The goal of the project is to predict the manner in which the participants did the exercise. Furthermore, data is split into two sets for training and testing purposes. After the initial data overview and preparation the machine learning algorithm is applied to obtain satisfying level of performance first on the training set and further on the test set.
The data for this project has been obtained from this source: [http://groupware.les.inf.puc-rio.br/har]. "Six young health participants were asked to perform one set of 10 repetitions of the Unilateral Dumbbell Biceps Curl in five different fashions1: Class A - exactly according to the specification Class B - throwing the elbows to the front Class C - lifting the dumbbell only halfway Class D - lowering the dumbbell only halfway Class E - throwing the hips to the front The training set was downloaded from Training The testing set was download from Testing
URL<-"https://d396qusza40orc.cloudfront.net/predmachlearn/pml-training.csv"
download.file(URL,destfile="TrainData.csv", method="curl")
training<-read.csv("TrainData.csv")
URL<-"https://d396qusza40orc.cloudfront.net/predmachlearn/pml-testing.csv"
download.file(URL,destfile="TestData.csv", method="curl")
testing<-read.csv("TestData.csv")
First seven columns are not the valued data for the project as it includes user names, time stamps, etc. Therefore dataframe is adjusted to the useful variables.
training<-training[,-c(1:7)]
testing<-testing[,-c(1:7)]
#Extract the names of the columns which are different in testing and training sets.
k<-colnames(training)!=colnames(testing)
names(training[k]); names(testing[k]);
## [1] "classe"
## [1] "problem_id"
#removing the problem_id column from the test set and setting outcome column in train set as factors.
testing<-testing[,-length(testing)]
training$classe<-as.factor(training$classe)
Null values inspection
val<-apply(X=training, MARGIN = 2, FUN=function(x) sum(is.na(x)))
unique(val[val>0]); round((unique(val[val>0]))/dim(training)[1],2); length(val[val>0])
## [1] 19216
## [1] 0.98
## [1] 67
Therefore, there are 67 columns with the NA values with 98% of the data missing in those columns.
head(training[,c(1,9:12)], 3)
## roll_belt skewness_roll_belt.1 skewness_yaw_belt max_roll_belt max_picth_belt
## 1 1.41 NA NA
## 2 1.41 NA NA
## 3 1.42 NA NA
However, through observation of the dataframe, it was also noted that some columns have empty entries instead of NA entries.
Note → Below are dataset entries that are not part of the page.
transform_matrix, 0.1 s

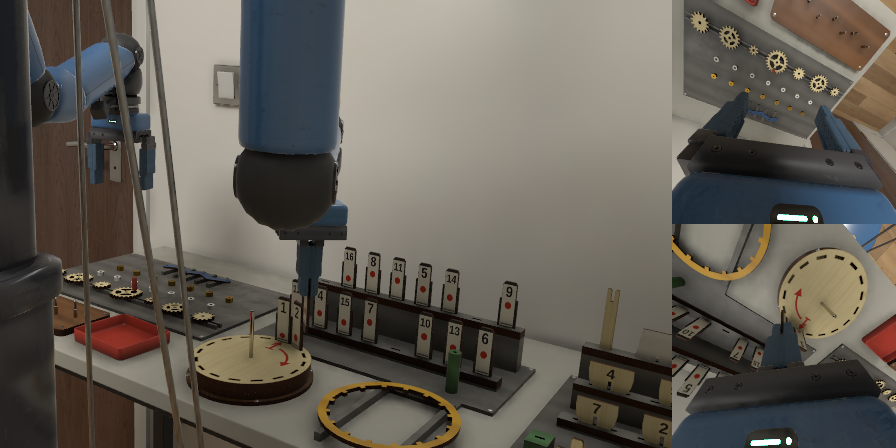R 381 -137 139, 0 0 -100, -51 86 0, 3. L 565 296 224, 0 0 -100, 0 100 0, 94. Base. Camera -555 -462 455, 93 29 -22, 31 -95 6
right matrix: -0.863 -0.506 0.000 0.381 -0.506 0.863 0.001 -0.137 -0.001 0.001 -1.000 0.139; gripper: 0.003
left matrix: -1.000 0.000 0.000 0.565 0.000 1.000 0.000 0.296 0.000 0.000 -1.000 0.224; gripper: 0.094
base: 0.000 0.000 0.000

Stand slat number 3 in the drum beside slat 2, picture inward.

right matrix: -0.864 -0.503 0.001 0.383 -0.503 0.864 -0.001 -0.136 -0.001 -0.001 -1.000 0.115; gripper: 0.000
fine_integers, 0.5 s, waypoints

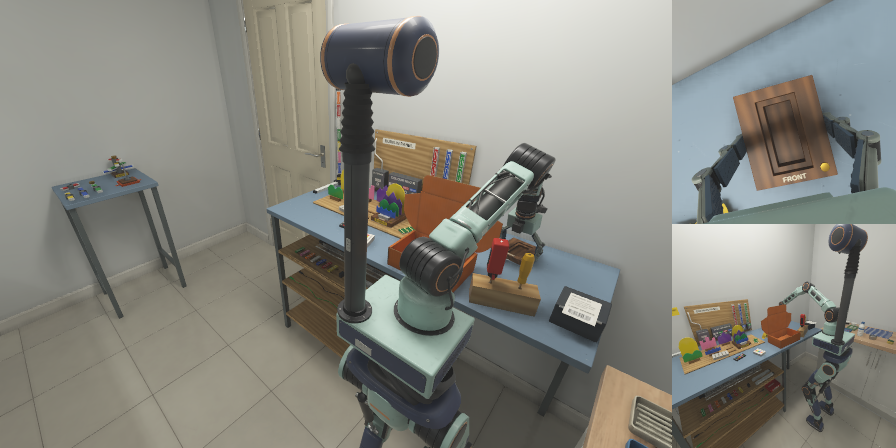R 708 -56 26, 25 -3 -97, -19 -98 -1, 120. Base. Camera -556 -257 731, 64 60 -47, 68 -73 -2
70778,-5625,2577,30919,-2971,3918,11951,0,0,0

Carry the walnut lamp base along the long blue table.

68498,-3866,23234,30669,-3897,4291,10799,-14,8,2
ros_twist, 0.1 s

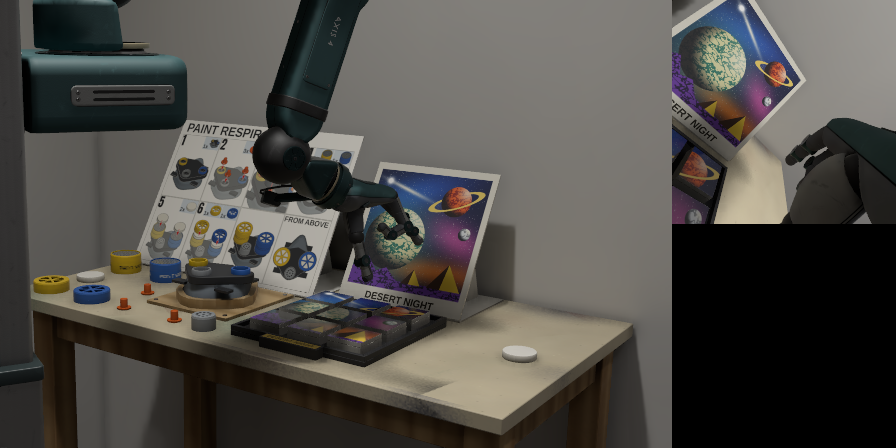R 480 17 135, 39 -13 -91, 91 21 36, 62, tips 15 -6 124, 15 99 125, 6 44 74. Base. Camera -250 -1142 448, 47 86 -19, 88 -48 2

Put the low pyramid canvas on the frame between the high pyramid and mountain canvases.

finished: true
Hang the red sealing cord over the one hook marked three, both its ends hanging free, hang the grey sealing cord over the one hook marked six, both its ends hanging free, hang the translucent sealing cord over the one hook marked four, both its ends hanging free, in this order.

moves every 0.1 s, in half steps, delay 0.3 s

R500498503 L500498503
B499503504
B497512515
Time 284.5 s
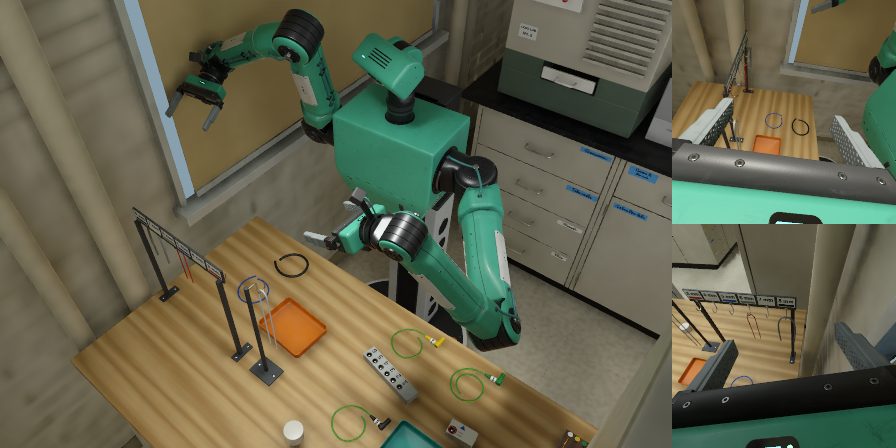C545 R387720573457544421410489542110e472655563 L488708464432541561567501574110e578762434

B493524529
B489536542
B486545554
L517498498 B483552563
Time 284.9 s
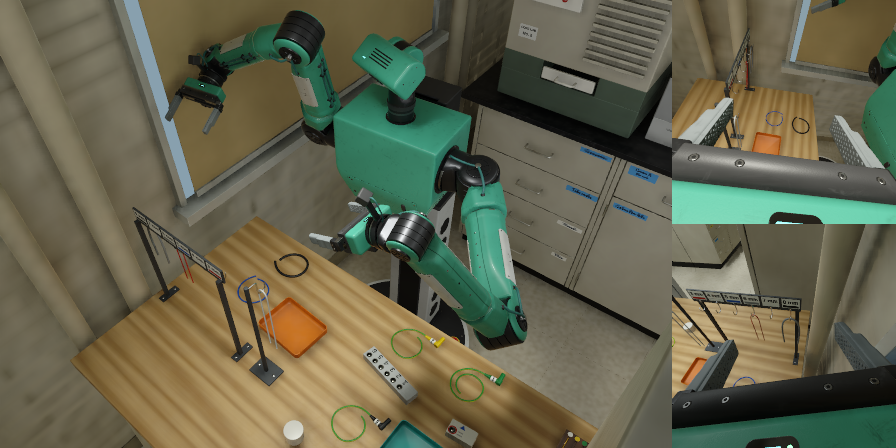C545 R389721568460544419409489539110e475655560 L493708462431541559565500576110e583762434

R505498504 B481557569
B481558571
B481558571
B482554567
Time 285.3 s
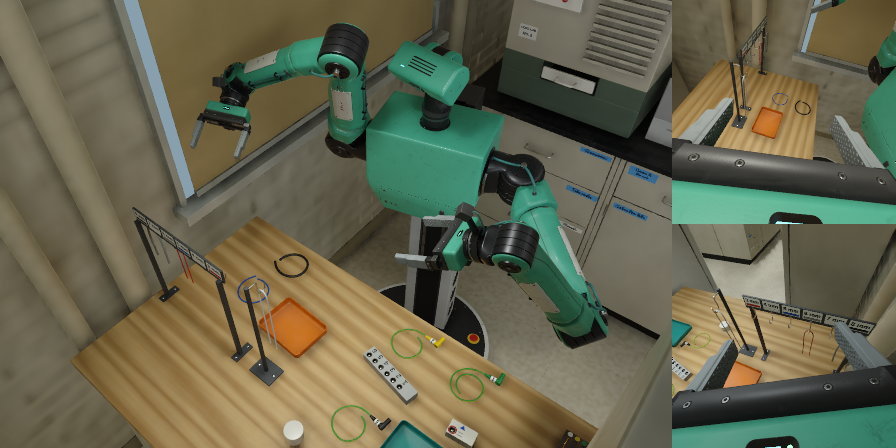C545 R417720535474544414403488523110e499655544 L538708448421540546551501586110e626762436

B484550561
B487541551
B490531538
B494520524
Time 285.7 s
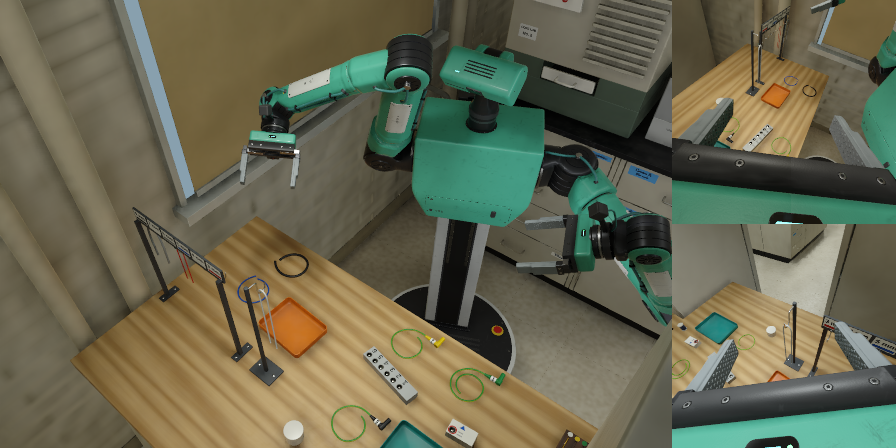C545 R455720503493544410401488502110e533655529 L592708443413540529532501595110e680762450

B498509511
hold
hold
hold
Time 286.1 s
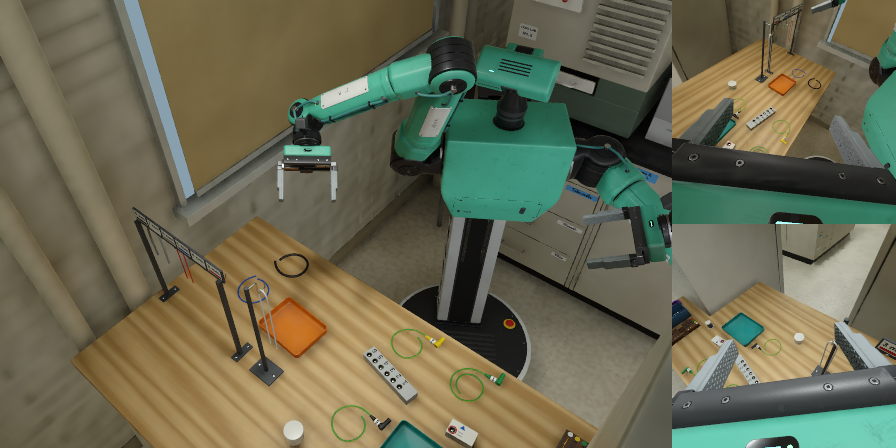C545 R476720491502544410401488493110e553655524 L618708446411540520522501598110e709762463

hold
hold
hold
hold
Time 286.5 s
To account for that the further empty to NA conversion step is used.
training<-mutate_all(training, list(~na_if(.,"")))
val<-apply(X=training, MARGIN = 2, FUN=function(x) sum(is.na(x)))
unique(val[val>0]); round((unique(val[val>0]))/dim(training)[1],2); length(val[val>0])
## [1] 19216
## [1] 0.98
## [1] 100
This allow us to see that overall there are 100 columns in the data set that have 98% of data missing. For the purpose of this project it will be beneficial to readjust the dataset and eliminate variables that contain only 2% of the valuable information.The useful dataset will consists of 53 variables for further application. It is also not practical to impute any missing values as 2% is a significantly little number to use for the missing values.
training<-(training[val==0])
dim(training)
## [1] 19622 53
As there are large number of cases given with the large number of variables it might be beneficial to split training set even further to training and validation sets. For CARET package is going to be used for further model building.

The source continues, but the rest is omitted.